The production of TV in a factory increase uniformly by a fixed number every year. It produced 8000 acts in 6th year and 11300 in 9th year. Find the production in (i) first year (ii) 8th year and (iii) 6th year.

Answer 1

(i) As the production of TV sets increases uniformly by a fixed number every year, the number of TV sets produced in the 1^st year, 2^nd year, 3^rd year, ... will form an AP. Let the first term be a, common difference of the AP be d and the number of TV sets produced in the n^th year be T_n.

Then T₆ = 8000
⇒ a + 5d = 8000 ...(i)
Also, T₉ = 11300
⇒ a + 8d = 11300 ...(ii)

On subtracting (i) from (ii), we get:
⇒ 3d = 3300
⇒​ d = 1100

Putting the value of d in (i), we get:
⇒ a + 5 ⨯ 1100 = 8000
⇒ a = 8000 - 5500 = 2500

Therefore, the production of TV sets in 1^st year is 2500.

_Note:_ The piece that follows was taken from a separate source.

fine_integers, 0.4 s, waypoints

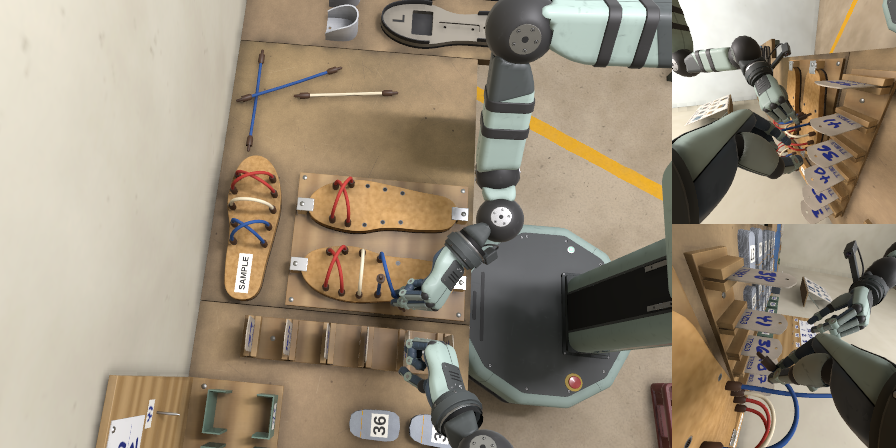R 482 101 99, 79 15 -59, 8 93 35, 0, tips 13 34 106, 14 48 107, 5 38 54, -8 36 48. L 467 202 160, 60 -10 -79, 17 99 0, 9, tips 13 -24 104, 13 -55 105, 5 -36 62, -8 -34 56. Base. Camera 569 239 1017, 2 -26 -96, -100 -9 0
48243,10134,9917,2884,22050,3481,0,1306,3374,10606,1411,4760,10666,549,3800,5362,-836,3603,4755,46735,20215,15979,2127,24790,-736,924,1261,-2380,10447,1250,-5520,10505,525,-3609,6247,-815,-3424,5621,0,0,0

(ii) Now, production of TV sets in the 8^th year is given by
T₈ = a + 7d = 2500 + 7 ⨯ 1100 = 10200

(iii) Sum of n terms of an AP is given by
$$\begin{gathered} S_n=\frac{n}{2}\left[a+l\right] \\ \Rightarrow S_6=\frac{6}{2}\left[2500+8000\right]=3\times 10500=31500 \end{gathered}$$
Thus, the total production of TV sets in the 6^th years is 31500.